Several experiences prepared me for this role. First, I’m a primary care physician who has cared for patients for more than 20 years. During that time, I helped run and expand office-based and virtual medical groups, which gave me insight into the challenges and opportunities of delivering care at scale. I also have extensive experience with Epic as a physician champion, user, and vendor partner (through my first company, healthfinch), so I understand how to integrate technology into clinical workflows. Lastly, I’ve spent my entire career in digital health entrepreneurial activities and startups. I love the excitement and energy of creating something new—and the challenge of improving the very complex arena of healthcare.

Looking back on your journey with KeyCare, what has been the most rewarding aspect of building a company that addresses such critical challenges in healthcare?

For me, it’s seeing how technology can make life easier for physicians and better for patients at the same time. I believe the real issue isn’t so much a physician shortage as it is a shortage of efficient systems. Demonstrating that we can use virtual care to increase patient access while reducing stress for doctors is incredibly gratifying.

How has your partnership with HealthX contributed to the growth and success of KeyCare, and what unique value has HealthX brought to your mission of expanding access to quality healthcare?

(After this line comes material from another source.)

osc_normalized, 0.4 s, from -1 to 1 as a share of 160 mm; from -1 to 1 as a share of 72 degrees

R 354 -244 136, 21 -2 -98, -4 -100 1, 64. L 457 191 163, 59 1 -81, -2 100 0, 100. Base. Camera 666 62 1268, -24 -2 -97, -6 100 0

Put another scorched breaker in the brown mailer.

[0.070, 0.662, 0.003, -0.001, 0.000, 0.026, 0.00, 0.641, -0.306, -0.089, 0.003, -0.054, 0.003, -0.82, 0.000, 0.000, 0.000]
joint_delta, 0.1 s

I’ve known Mark Bakken since he was an early investor in my previous company: healthfinch, and he’s always been a trusted mentor and advisor. When we sold that company, I knew I wanted to work with him again, especially once he started HealthX. Their team has been indispensable in helping us shape our vision and strategy, raising capital, connecting with early health system partners, and recruiting top-tier talent. HealthX’s healthcare focus and industry expertise have accelerated our growth and solidified our reputation as a leader in connected virtual care.

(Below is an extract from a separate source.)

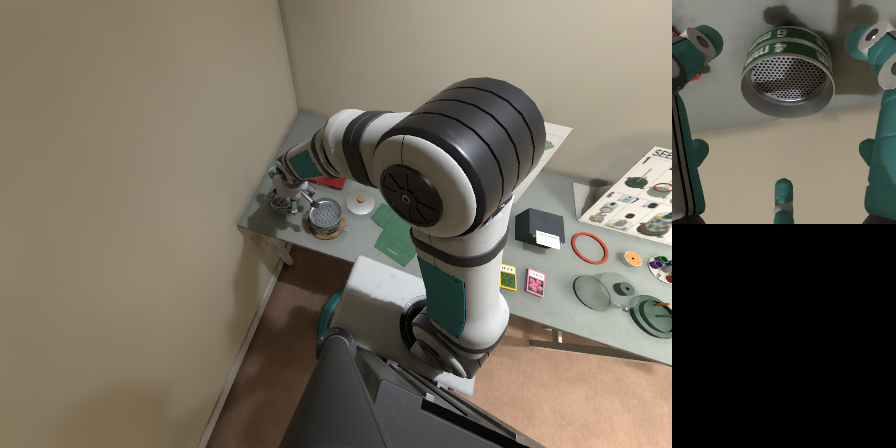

Looking ahead, what do you see as the most significant trends or challenges in virtual healthcare, and how is KeyCare positioned to address them?

Improving healthcare access will remain a top priority, and virtual care is a key tool for achieving that. We’ve seen “Telehealth 1.0,” where companies operate in isolation without access to past medical records, can’t easily share information with other providers, and spend a lot of money building proprietary technology and trying to create their own brands. This model is both inefficient and expensive. In contrast, KeyCare is driving “Telehealth 2.0,” creating tech-enabled virtual care teams that seamlessly integrate with health systems via Epic, enabling smooth data exchange and coordinated workflows. This delivers higher quality, more seamless patient experiences, and reduces the overall cost of care.

The greatest challenge may be sustaining the financial alignment needed for virtual care. In fee-for-service models, payers have seen that telehealth lowers costs by expanding access and reducing reliance on urgent and emergency care. In value-based models, it can easily help reduce total cost of care while increasing capacity for health systems. By focusing on interoperability and collaboration, KeyCare is positioned to help health systems and payers thrive in whichever financial model they adopt.